Does anyone have an idea on how to reduce the ammount of cubes in the grid I have to search through and how would I access the neighbors after I reduce the space? :) Right now it only looks at the closest neighbors while expanding the search space.
A couple possibilities come to mind.
Higher-level Pathfinding
The first is that your A* search may be searching the entire problem space. For example, you live in Austin, Texas, and want to get into a particular building somewhere in Alberta, Canada. A simple A* algorithm would search a lot of Mexico and the USA before finally searching Canada for the building.
Consider creating a second layer of A* to solve this problem. You'd first find out which states to travel between to get to Canada, then which provinces to reach Alberta, then Calgary, and then the Calgary Zoo, for example. In a sense, you start with an overview, then fill it in with more detailed paths.
If you have enormous levels, such as skyrim's, you may need to add pathfinding layers between towns (multiple buildings), regions (multiple towns), and even countries (multiple regions). If you were making a GPS system, you might even need continents. If we'd become interstellar, our spaceships might contain pathfinding layers for planets, sectors, and even galaxies.
By using layers, you help to narrow down your search area significantly, especially if different areas don't use the same co-ordinate system! (It's fairly hard to estimate distance for one A* pathfinder if one of the regions needs latitude-longitude, another 3d-cartesian, and the next requires pathfinding through a time dimension.)
More efficient algorithms
Finding efficient algorithms becomes more important in 3 dimensions because there are more nodes to expand while searching. A Dijkstra search which expands x^2 nodes would search x^3, with x being the distance between the start and goal. A 4D game would require yet more efficiency in pathfinding.
One of the benefits of grid-based pathfinding is that you can exploit topographical properties like path symmetry. If two paths consist of the same movements in a different order, you don't need to find both of them. This is where a very efficient algorithm called Jump Point Search comes into play.
Here is a side-by-side comparison of A* (left) and JPS (right). Expanded/searched nodes are shown in red with walls in black:
Notice that they both find the same path, but JPS easily searched less than a tenth of what A* did.
As of now, I haven't seen an official 3-dimensional implementation, but I've helped another user generalize the algorithm to multiple dimensions.
Simplified Meshes (Graphs)
Another way to get rid of nodes during the search is to remove them before the search. For example, do you really need nodes in wide-open areas where you can trust a much more stupid AI to find its way? If you are building levels that don't change, create a script that parses them into the simplest grid which only contains important nodes.

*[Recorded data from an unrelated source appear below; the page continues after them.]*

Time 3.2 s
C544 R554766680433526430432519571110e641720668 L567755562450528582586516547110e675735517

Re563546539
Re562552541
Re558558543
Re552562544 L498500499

This is actually called 'offline pathfinding'; basically finding ways to calculate paths before you need to find them. If your level will remain the same, running the script for a few minutes each time you update the level will easily cut 90% of the time you pathfind. After all, you've done most of the work before it became urgent. It's like trying to find your way around a new city compared to one you grew up in; knowing the landmarks means you don't really need a map.

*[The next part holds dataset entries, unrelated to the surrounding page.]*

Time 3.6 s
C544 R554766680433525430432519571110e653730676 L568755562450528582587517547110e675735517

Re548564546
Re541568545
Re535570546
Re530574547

Similar approaches to the 'symmetry-breaking' that Jump Point Search uses were introduced by Daniel Harabor, the creator of the algorithm. They are mentioned in one of his lectures, and allow you to preprocess the level to store only jump-points in your pathfinding mesh.
Clever Heuristics
Many academic papers state that A*'s cost function is f(x) = g(x) + h(x), which doesn't make it obvious that you may use other functions, multiply the weight of the cost functions, and even implement heatmaps of territory or recent deaths as functions. These may create sub-optimal paths, but they greatly improve the intelligence of your search. Who cares about the shortest path when your opponent has a choke point on it and has been easily dispatching anybody travelling through it? Better to be certain the AI can reach the goal safely than to let it be stupid.
For example, you may want to prevent the algorithm from letting enemies access secret areas so that they avoid revealing them to the player, and so that they AI seems to be unaware of them. All you need to achieve this is a uniform cost function for any point within those 'off-limits' regions. In a game like this, enemies would simply give up on hunting the player after the path grew too costly. Another cool option is to 'scent' regions the player has been recently (by temporarily increasing the cost of unvisited locations because many algorithms dislike negative costs).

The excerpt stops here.